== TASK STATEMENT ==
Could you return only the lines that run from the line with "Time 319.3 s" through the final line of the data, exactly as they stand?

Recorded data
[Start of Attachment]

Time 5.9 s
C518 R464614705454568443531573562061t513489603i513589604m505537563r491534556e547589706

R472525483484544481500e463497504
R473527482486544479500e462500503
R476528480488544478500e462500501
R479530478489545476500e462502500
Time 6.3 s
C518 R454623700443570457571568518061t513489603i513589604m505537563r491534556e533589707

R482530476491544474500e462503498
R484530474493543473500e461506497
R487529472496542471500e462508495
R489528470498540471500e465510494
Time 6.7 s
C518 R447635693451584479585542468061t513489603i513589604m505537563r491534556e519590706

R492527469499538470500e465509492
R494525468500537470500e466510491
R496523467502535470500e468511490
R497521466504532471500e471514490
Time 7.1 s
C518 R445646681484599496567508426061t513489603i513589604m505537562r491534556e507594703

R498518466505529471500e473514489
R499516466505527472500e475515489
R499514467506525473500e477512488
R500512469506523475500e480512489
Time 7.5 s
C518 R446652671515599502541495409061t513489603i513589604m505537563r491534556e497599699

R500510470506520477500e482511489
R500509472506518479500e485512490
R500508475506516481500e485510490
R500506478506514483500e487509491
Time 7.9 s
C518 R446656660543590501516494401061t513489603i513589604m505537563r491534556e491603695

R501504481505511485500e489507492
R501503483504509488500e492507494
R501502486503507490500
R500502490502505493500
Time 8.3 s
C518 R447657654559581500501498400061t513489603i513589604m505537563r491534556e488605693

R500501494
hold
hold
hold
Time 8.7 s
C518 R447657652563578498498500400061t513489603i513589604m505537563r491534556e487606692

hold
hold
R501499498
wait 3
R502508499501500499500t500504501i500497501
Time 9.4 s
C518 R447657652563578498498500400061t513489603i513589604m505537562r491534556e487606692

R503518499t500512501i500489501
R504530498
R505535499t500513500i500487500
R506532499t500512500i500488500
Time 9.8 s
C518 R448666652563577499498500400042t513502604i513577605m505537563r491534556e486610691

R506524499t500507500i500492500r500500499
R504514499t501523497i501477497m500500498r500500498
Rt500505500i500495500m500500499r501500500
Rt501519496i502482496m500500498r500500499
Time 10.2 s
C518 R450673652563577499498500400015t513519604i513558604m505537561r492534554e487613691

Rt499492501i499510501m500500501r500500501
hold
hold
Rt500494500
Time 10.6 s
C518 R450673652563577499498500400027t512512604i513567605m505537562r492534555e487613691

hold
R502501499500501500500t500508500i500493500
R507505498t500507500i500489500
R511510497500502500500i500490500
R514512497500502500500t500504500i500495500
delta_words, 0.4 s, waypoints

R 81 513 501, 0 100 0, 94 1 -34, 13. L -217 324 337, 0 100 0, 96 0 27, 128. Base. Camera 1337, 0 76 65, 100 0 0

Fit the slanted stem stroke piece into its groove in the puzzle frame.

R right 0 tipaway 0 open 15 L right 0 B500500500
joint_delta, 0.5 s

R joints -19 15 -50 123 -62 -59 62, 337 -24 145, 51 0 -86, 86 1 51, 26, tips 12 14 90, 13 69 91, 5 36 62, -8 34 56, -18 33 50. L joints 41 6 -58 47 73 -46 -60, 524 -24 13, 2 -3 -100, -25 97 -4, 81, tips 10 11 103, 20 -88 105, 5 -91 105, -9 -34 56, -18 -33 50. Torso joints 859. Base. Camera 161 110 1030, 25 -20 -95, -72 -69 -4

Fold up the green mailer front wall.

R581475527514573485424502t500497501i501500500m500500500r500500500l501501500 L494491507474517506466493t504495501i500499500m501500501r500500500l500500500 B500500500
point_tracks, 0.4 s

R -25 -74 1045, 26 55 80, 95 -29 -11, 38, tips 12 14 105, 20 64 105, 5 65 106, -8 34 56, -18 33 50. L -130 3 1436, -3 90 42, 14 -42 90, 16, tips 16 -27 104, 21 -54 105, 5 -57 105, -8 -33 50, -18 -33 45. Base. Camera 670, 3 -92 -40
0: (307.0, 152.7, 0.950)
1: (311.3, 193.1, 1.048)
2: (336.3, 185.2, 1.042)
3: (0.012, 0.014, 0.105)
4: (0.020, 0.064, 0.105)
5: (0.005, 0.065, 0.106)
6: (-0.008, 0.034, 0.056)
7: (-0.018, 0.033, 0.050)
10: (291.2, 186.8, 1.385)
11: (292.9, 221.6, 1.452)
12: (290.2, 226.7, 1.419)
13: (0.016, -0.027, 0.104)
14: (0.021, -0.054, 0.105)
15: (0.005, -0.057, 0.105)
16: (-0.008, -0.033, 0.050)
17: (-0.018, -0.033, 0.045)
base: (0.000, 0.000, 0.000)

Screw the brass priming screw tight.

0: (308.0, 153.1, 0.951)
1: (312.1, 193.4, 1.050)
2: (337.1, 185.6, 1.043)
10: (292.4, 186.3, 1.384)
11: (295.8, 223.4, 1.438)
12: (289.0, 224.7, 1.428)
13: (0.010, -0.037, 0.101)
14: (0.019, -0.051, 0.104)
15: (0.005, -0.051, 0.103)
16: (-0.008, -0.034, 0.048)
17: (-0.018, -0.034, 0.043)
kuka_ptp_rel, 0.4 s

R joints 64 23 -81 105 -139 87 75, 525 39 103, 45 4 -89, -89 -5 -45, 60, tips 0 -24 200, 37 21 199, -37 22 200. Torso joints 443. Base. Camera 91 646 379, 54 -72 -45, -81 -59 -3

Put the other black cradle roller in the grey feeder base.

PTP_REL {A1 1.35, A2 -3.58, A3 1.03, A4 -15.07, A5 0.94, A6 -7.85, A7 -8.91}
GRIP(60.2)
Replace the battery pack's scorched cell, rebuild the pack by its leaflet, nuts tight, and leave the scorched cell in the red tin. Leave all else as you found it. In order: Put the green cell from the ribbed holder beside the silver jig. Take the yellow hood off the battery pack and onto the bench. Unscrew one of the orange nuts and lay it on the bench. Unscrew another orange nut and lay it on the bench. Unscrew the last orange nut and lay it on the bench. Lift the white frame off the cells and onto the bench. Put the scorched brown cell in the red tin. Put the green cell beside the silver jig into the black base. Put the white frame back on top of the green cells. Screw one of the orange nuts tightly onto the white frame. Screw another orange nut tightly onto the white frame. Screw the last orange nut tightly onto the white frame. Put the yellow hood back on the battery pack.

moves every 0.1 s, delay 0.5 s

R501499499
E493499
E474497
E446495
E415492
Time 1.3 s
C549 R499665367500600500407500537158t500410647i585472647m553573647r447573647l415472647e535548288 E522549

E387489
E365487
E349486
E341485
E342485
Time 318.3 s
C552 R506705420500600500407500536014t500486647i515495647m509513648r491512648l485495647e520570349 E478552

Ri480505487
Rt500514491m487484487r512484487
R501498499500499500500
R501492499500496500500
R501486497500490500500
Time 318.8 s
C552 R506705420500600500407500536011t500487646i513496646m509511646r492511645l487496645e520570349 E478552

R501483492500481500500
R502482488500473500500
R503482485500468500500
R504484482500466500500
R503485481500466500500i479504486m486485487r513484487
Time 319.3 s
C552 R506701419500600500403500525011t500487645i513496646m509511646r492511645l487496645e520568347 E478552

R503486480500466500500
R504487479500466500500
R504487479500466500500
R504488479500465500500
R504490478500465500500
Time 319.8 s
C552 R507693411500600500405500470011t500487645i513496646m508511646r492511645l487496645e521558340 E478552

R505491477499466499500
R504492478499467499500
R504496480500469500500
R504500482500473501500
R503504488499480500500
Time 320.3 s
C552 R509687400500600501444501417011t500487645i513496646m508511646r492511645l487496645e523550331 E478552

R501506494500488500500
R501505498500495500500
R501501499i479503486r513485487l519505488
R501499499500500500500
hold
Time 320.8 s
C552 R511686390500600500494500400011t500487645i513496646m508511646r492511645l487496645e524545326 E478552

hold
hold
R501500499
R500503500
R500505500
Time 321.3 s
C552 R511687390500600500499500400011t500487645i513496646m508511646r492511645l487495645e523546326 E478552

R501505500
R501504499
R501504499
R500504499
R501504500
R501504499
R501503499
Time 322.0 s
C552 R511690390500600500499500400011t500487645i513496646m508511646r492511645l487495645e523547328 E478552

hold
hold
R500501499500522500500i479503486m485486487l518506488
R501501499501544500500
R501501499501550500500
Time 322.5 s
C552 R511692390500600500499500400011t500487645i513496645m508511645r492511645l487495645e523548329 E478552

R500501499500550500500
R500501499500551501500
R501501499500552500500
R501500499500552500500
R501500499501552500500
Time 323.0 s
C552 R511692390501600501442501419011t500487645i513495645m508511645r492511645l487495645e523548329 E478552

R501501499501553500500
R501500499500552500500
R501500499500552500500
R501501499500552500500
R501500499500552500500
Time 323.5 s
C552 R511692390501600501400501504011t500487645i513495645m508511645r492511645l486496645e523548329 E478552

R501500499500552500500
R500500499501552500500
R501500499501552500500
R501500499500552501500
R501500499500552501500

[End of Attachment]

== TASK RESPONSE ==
Time 319.3 s
C552 R506701419500600500403500525011t500487645i513496646m509511646r492511645l487496645e520568347 E478552

R503486480500466500500
R504487479500466500500
R504487479500466500500
R504488479500465500500
R504490478500465500500
Time 319.8 s
C552 R507693411500600500405500470011t500487645i513496646m508511646r492511645l487496645e521558340 E478552

R505491477499466499500
R504492478499467499500
R504496480500469500500
R504500482500473501500
R503504488499480500500
Time 320.3 s
C552 R509687400500600501444501417011t500487645i513496646m508511646r492511645l487496645e523550331 E478552

R501506494500488500500
R501505498500495500500
R501501499i479503486r513485487l519505488
R501499499500500500500
hold
Time 320.8 s
C552 R511686390500600500494500400011t500487645i513496646m508511646r492511645l487496645e524545326 E478552

hold
hold
R501500499
R500503500
R500505500
Time 321.3 s
C552 R511687390500600500499500400011t500487645i513496646m508511646r492511645l487495645e523546326 E478552

R501505500
R501504499
R501504499
R500504499
R501504500
R501504499
R501503499
Time 322.0 s
C552 R511690390500600500499500400011t500487645i513496646m508511646r492511645l487495645e523547328 E478552

hold
hold
R500501499500522500500i479503486m485486487l518506488
R501501499501544500500
R501501499501550500500
Time 322.5 s
C552 R511692390500600500499500400011t500487645i513496645m508511645r492511645l487495645e523548329 E478552

R500501499500550500500
R500501499500551501500
R501501499500552500500
R501500499500552500500
R501500499501552500500
Time 323.0 s
C552 R511692390501600501442501419011t500487645i513495645m508511645r492511645l487495645e523548329 E478552

R501501499501553500500
R501500499500552500500
R501500499500552500500
R501501499500552500500
R501500499500552500500
Time 323.5 s
C552 R511692390501600501400501504011t500487645i513495645m508511645r492511645l486496645e523548329 E478552

R501500499500552500500
R500500499501552500500
R501500499501552500500
R501500499500552501500
R501500499500552501500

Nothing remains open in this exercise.